Luxury brand dealerships continue to be more resilient than their peers but still down— dropping 29.3 percent for the first half compared to the same time a year ago, according to the Presidio-NCM benchmark.
The average gross profit per new vehicle for the luxury segment was $5,700 through the first six months — up from the first quarter’s $5,589 but down from the average of $6,538 for all of 2023. The average luxury store recorded gross profit per used vehicle of $1,916
The average import-brand store saw a 35.1 percent slide for the same period, and the average domestic-brand store recorded a 33.1 percent drop.
Renewed Focus Needed
The domestic segment posted the next best gross profit per new vehicle, averaging $2,146, down from $2,278 in the first quarter and $3,132 for all of 2023. The average domestic store posted gross profit per used vehicle of $1,453. The average import-brand store recorded a per-new vehicle gross profit of $1,867, down from $1,940 in the first quarter and $2,694 in 2023. The average import store posted gross profit per used vehicle of $1,229.

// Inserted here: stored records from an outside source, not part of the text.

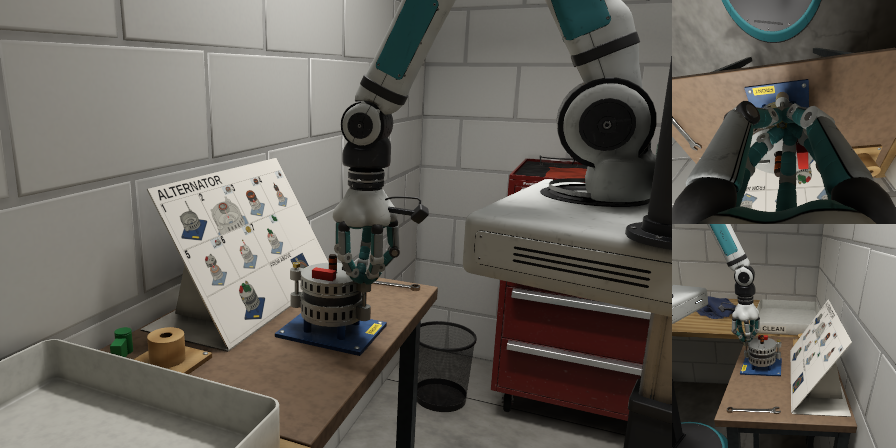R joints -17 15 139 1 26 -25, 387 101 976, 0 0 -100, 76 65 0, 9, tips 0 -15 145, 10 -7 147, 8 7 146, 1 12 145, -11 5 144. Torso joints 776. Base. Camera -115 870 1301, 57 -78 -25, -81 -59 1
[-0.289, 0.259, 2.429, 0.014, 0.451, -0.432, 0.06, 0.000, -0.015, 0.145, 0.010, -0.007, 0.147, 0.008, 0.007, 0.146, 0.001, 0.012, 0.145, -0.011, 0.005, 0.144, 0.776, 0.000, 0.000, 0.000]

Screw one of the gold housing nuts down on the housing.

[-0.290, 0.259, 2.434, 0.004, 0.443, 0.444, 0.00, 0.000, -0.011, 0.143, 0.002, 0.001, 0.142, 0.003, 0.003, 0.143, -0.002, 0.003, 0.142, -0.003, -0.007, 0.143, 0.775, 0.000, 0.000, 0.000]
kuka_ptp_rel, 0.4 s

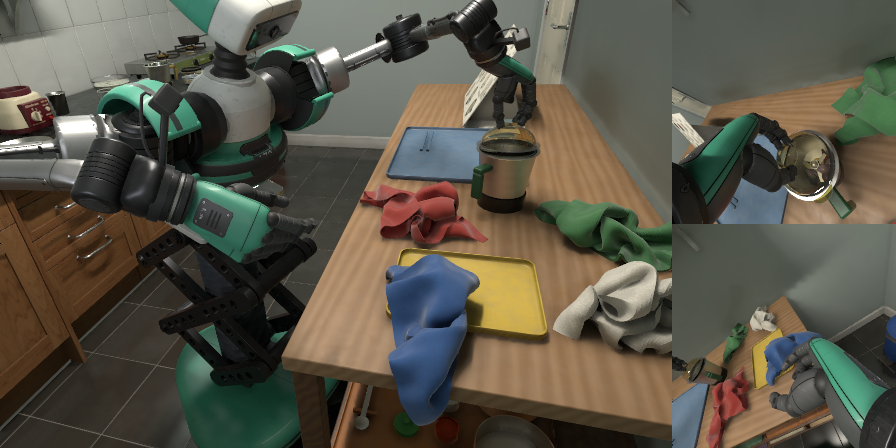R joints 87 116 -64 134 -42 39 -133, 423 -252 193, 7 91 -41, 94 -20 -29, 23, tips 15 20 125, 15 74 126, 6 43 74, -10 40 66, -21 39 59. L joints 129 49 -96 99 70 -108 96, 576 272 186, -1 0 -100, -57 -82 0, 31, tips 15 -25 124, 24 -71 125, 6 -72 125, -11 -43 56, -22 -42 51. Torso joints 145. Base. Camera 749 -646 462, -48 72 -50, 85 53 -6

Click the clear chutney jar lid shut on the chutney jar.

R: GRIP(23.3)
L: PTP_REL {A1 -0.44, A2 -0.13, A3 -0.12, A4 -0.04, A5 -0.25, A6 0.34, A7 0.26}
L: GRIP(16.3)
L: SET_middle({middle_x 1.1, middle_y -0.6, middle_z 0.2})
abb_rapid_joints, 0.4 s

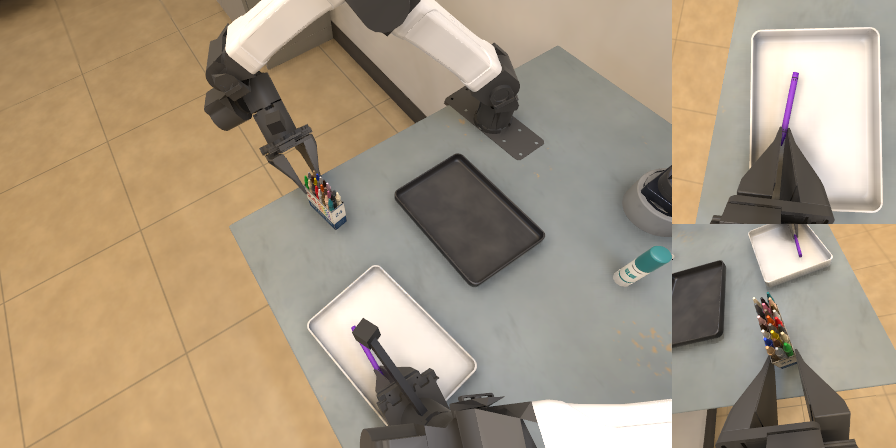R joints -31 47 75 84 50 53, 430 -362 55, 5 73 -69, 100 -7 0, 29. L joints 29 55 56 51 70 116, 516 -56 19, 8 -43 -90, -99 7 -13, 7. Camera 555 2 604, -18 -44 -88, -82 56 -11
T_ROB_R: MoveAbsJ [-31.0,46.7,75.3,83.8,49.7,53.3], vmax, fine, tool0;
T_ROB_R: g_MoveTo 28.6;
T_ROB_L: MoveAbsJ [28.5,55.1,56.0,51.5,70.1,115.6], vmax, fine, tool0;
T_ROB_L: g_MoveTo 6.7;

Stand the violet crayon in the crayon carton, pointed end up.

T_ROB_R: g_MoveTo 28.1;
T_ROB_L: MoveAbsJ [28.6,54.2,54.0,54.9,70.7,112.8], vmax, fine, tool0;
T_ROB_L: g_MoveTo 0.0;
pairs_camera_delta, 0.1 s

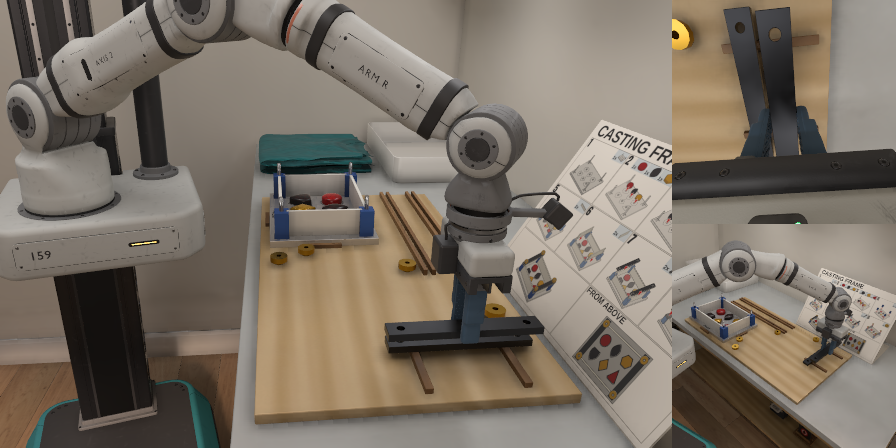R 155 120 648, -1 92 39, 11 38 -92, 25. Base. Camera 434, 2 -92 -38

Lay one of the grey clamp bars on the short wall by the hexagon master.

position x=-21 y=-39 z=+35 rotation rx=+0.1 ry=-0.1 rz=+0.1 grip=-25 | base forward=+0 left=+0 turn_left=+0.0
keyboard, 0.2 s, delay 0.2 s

During this time of change, dealers should be adjusting their businesses models for whatever the new normal ends up being, said Paul Faletti, CEO of NCM Associates.
“The extraordinary profits that dealerships enjoyed in 2021 and 2022 have contributed to what now appears to be a slip in focus by some operators,” said Faletti. “The Presidio-NCM benchmark data now clearly shows that dealers have more work to do when it comes to managing expenses. It is crucial for all dealers take a close look at their operational metrics to ensure they are maximizing their earnings during this time of normalization.”